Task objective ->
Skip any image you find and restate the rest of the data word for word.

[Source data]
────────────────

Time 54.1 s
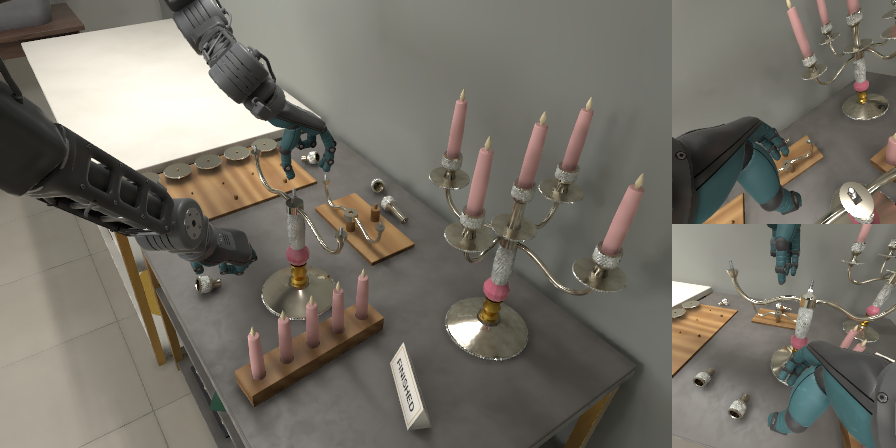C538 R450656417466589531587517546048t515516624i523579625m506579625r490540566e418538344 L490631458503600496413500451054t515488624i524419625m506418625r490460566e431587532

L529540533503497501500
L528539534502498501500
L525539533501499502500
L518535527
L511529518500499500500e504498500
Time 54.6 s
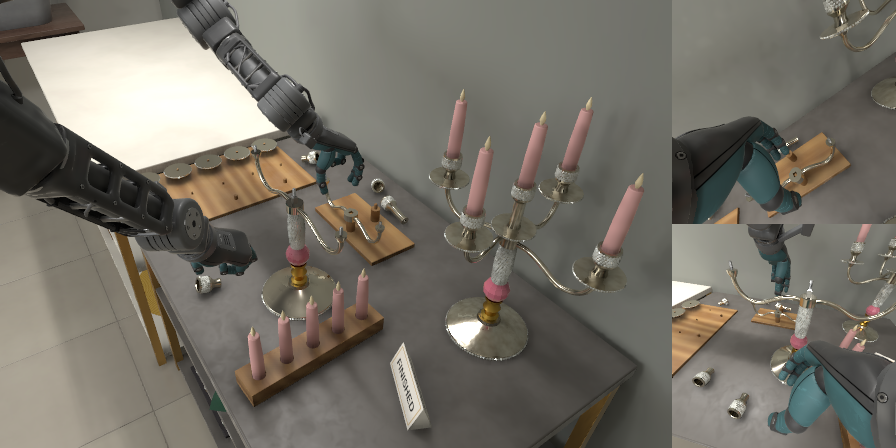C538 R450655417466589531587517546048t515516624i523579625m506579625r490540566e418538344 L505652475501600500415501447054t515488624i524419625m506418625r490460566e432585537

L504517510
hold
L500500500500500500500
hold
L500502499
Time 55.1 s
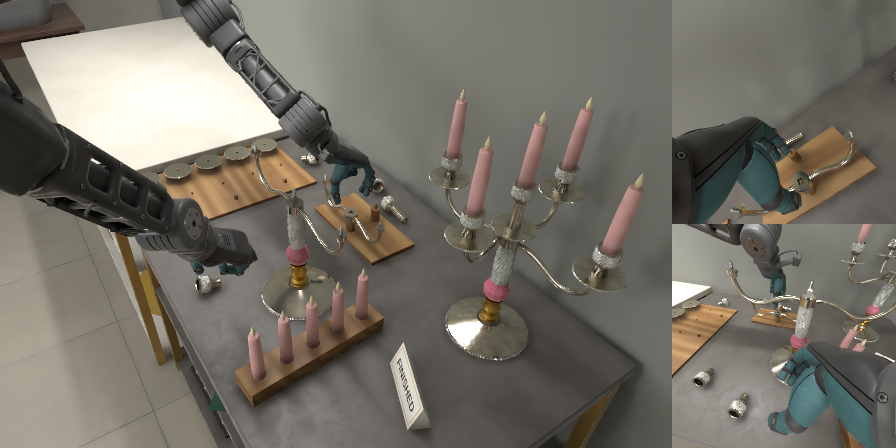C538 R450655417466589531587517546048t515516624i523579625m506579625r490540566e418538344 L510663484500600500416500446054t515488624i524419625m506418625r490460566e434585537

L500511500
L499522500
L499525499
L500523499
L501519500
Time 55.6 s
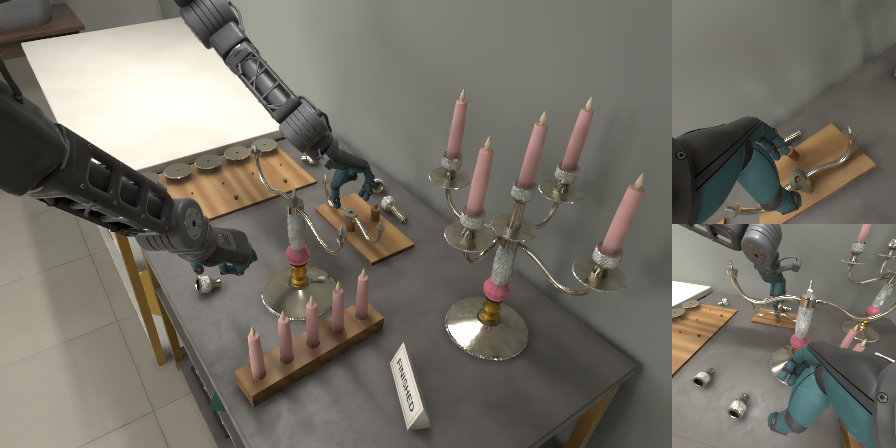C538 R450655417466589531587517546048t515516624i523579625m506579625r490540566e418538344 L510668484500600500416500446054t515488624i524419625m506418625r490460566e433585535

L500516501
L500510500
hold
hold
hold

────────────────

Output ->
Time 54.1 s
C538 R450656417466589531587517546048t515516624i523579625m506579625r490540566e418538344 L490631458503600496413500451054t515488624i524419625m506418625r490460566e431587532

L529540533503497501500
L528539534502498501500
L525539533501499502500
L518535527
L511529518500499500500e504498500
Time 54.6 s
C538 R450655417466589531587517546048t515516624i523579625m506579625r490540566e418538344 L505652475501600500415501447054t515488624i524419625m506418625r490460566e432585537

L504517510
hold
L500500500500500500500
hold
L500502499
Time 55.1 s
C538 R450655417466589531587517546048t515516624i523579625m506579625r490540566e418538344 L510663484500600500416500446054t515488624i524419625m506418625r490460566e434585537

L500511500
L499522500
L499525499
L500523499
L501519500
Time 55.6 s
C538 R450655417466589531587517546048t515516624i523579625m506579625r490540566e418538344 L510668484500600500416500446054t515488624i524419625m506418625r490460566e433585535

L500516501
L500510500
hold
hold
hold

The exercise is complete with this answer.